“Patrick,” I say quietly. “Please. Just think about it. If we keep going the way we are, more people are going to die. This is our chance to build something better.”
He stares at me for a long moment, his expression unreadable. Then, slowly, he shakes his head. “You’re naive, Tilda. Always have been. But this…this is a new low.”
I open my mouth to argue, but he cuts me off, his voice cold and final. “You’ve put us all in danger by bringing him here. The pack won’t stop at just you and your Alpha. They’ll come for all of us eventually. And we can’t afford to let that happen.”
“What are you saying?” I ask, a knot of dread forming in my stomach.
Patrick steps back, crossing his arms over his chest. “I’m saying we need to figure out what to do with you. And if that means handing you over to the Angels…well, maybe they’ll show you some mercy.”
I stare at him, my blood turning to ice. “You can’t be serious.”
His smile is cruel, devoid of warmth. “Dead serious, Tilda. You’ve made your choice. Now it’s time for the rest of us to make ours.”
The room feels like it’s closing in on me, the air thick and stifling.

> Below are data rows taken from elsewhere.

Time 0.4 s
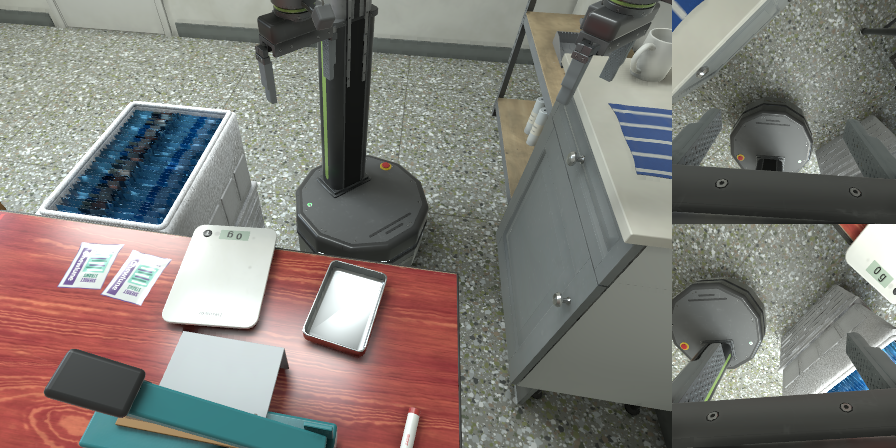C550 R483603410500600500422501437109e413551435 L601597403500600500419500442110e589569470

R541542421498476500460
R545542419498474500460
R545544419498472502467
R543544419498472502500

Patrick turns away, heading for the door, leaving me alone with the crushing weight of his words.
The sound of the lock clicking into place echoes in the small space, and I realize with a sinking heart that we haven’t even hit rock bottom yet.

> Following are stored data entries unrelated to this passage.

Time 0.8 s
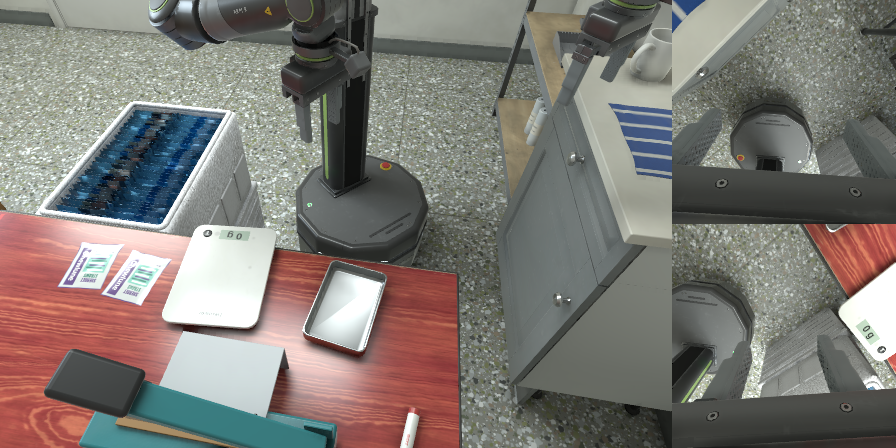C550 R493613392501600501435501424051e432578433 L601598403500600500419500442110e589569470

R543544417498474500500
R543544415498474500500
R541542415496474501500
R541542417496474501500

Things could still get much, much worse.
32
REYES
Ispend too long in crippling, terrifying darkness.
The pain is almost too much, drowning me. My chest aches, an open wound in the air, like my heart itself has been torn out. When we get out from under the Celestial Curtain, the light of the late afternoon sun hurts my eyes, the thundering of hooves lulling me into a sleep I’m not sure I’ll wake up from.
Our healing powers are superhuman, but even monsters can be killed by a direct shot to the chest.
And I need the light of the moon to fully heal.
The next thing I hear is voices surrounding me, hands holding me as I’m carried off the horse and into the den. Familiar scents envelop me, my family holding me in their embrace. Someone is crying, salt on the air. A bandage is placed over my chest. It hurts. I don’t want the ache to go away when the reason for it is notably absent.
Is this the pain of a gunshot, or heartbreak?
Is this what it feels like to be torn away from your mate?
“Thank God you were there,” a woman’s voice says. I recognize it, though it’s not the voice I’m yearning to hear.
“He didn’t want us to come, but I figured things might go south, and Frankie didn’t seem comfortable with it at all…”
Elijah and Charlotte. They’re the only others here in the room, along with Suyin. The medic must have said family only was allowed.
“Where is he?” a voice calls from the corridor, tight with urgency.
Mateo.
I try to move, to turn my head toward the sound, but my body feels like it’s made of lead. My chest burns with a sharp, searing pain, and even the faintest movement sends waves of agony rippling through me. I can’t open my eyes—the light cuts through my skull like shards of glass.
This must be what Tilda felt when she was shot in the stomach. The memory hits me like another blow. Tilda. I need her. I need her here to tend to the wound, her bite, her kiss—anything to pull me back from this precipice. She could heal me in hours if she was here.
Where is she?
“Oh God,” Mateo’s voice cracks as he reaches me. I hear the scuffle of his knees hitting the floor beside the bed, the breathless panic in his whisper. “Santa María, Madre de Dios, ruega por nosotros, los pecadores, ahora y en la hora de nuestra muerte… amén.”
He takes my hand, his grip tight enough to cut off my circulation. His fingers tremble as they wrap around mine, anchoring me in the present moment. The pain in my chest dulls under the pressure of his touch, but the desperation in his voice cuts deeper. Mateo hasn’t prayed in nearly a decade.
Not since he lost his husband in the first days of the Convergence…when the world went mad and told people like them they were destined for hell.